As discussed in Single core vs. multi-core image processing (vol 1), I want to present the times for ECW and JPEG2000 compression in ERDAS IMAGINE 2010 v10.1. I tested using the Export to ECW and Export to JPEG2000 commands, running in batch mode.

As you may recall, with the release of ERDAS IMAGINE 2010 this past December 2009, each IMAGINE Advantage license provides the customer the capability to batch process up to four simultaneous processes. If you have more IMAGINE Advantage licenses brokered using a floating license manager, each floating IMAGINE Advantage license can add four more simultaneous processes. In this experiment, I tested with one IMAGINE Advantage for 1 – 4 processes and another floating IMAGINE Advantage license for 5 – 8 processes.

With ERDAS IMAGINE 2010 v10.1 the latest version of the ECW JPEG2000 Codec SDK, v4.1 is used. This new version of the SDK has focused in JPEG2000 improvements. This new version of the ECW JPEG2000 Codec SDK will be made available to the market soon.

As discussed in vol 1, thanks to Dell, Inc. for providing the test system and SAM Inc for inspiring the software performance upgrades. The test system is configured as follows:

Dell Precision T7500
Processor
: Dual Quad Core, 2.13GHz with 4MB Cache
System RAM: 4GB 1066MHz
Internal Controller: C4 SATA Non-RAID
Internal Disks: Four 1.5TB 7200 RPM SATA with 3.0Gbps, 16MB Data Burst Cache

External Storage: 15 Bay SAS/SATA Array
Array Controller: PERC 6/E SAS RAID, 256MB Memory
Array Disks: Ten 750GB 7200 RPM 3.0Gbps (note above, array can hold 15 disks)
Configuration: RAID 0

Operating System: Microsoft Windows Server 2008 x64, R2

I ran tests using the 2095 uncompressed strip GeoTIFFs of 5000 x 5000 x 3-bands x 8-bit data (each file is 73,282MB). The target compression ratio for both ECW and JPEG2000 was 15:1.
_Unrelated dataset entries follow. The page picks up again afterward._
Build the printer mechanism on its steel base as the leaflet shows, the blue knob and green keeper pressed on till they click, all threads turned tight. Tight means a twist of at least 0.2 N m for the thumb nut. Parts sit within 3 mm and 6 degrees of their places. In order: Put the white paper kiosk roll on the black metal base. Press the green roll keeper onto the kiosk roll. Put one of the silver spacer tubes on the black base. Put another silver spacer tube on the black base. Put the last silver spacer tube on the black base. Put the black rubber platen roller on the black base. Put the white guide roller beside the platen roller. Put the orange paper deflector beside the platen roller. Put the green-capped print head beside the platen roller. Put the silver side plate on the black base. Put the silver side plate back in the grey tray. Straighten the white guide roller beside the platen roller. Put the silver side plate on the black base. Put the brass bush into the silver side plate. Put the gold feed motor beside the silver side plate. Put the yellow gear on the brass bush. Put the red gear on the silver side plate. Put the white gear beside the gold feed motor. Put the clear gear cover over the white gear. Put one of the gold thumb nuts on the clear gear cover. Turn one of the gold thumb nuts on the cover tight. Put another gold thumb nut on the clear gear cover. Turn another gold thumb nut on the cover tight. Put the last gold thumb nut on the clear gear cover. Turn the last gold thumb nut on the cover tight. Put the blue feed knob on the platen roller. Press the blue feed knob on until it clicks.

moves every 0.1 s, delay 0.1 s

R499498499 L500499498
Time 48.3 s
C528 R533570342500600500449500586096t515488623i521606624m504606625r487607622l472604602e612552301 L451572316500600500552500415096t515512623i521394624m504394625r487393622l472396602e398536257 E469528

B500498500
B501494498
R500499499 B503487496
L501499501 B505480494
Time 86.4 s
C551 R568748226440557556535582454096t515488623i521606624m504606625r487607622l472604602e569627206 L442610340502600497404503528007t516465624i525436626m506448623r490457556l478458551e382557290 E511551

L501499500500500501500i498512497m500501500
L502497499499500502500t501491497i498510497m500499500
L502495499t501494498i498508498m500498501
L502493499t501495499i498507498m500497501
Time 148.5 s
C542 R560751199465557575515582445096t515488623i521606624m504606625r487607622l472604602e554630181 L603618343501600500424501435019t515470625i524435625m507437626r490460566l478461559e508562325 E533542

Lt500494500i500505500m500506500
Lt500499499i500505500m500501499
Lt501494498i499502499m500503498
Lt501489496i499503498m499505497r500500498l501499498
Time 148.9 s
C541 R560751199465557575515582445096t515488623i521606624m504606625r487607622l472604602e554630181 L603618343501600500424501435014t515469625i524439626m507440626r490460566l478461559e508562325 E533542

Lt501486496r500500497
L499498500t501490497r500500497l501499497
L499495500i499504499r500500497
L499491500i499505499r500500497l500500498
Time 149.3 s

When processing one image at a time, there was a lot of unused processing capacity. For example, when compressing one ECW file at a time 700MB of total RAM was used; 25% of all eight cores were used; and 20% of the disk bandwidth was used.

By using this extra capacity with multiple simultaneous compressions we more effectively use our total available computing power. When compressing eight ECW files simultaneously 1.3GB of total RAM was used; 75% of all eight cores were used; and 90% of the disk bandwidth was used.

While the ERDAS IMAGINE batch engine does not limit its multi-core processing to the number of cores on the system, I stopped at eight because the disk capacity was filling up. I am convinced I could have pushed the number of simultaneous processes to 10 (or more) if I had added five more disks to fill the array container (but these additional five disks were not available).

ERDAS ER Mapper users will have slightly faster times when compressing one image, But, when running a batch of many images and more especially when running simultaneous processes, ERDAS IMAGINE will be significantly faster. In the future, we will incorporate into ERDAS IMAGINE what makes ERDAS ER Mapper faster when processing one image. Below are the times:





# Processes ECW TimeJPEG2000 Time

1

2:51:15

5:46:44

2

1:29:27

2:44:44

3

0:43:48

1:58:24

4

0:41:19

1:47:03

5

0:41:37

1:06:55

6

0:35:49

0:55:03

7

0:33:01

0:45:51

8

0:31:53

0:43:14



Looking at these numbers, we can see that a new day is rising for the remote sensing and GIS user community. Think for a moment, one ECW image was being completed every 0.9 seconds when running eight processes, and one JPEG2000 image was being completed every 1.2 seconds. This means you complete a large compression task in less time than it takes to each you to go eat lunch.

If you need a reason for your boss to spend money on an updated system, in the long term a fast processing configuration like the one I have tested is likely the least expensive productivity enhancement they can buy. All they need to do is determine how fast solutions are needed. Is compressing 2095 images over lunch fast enough?

Volume 1 Post Reference: http://field-guide.blogspot.com/2010/04/single-core-versus-multi-core-image.html

Wednesday, April 21, 2010

Single core vs multi-core image processing (vol 1)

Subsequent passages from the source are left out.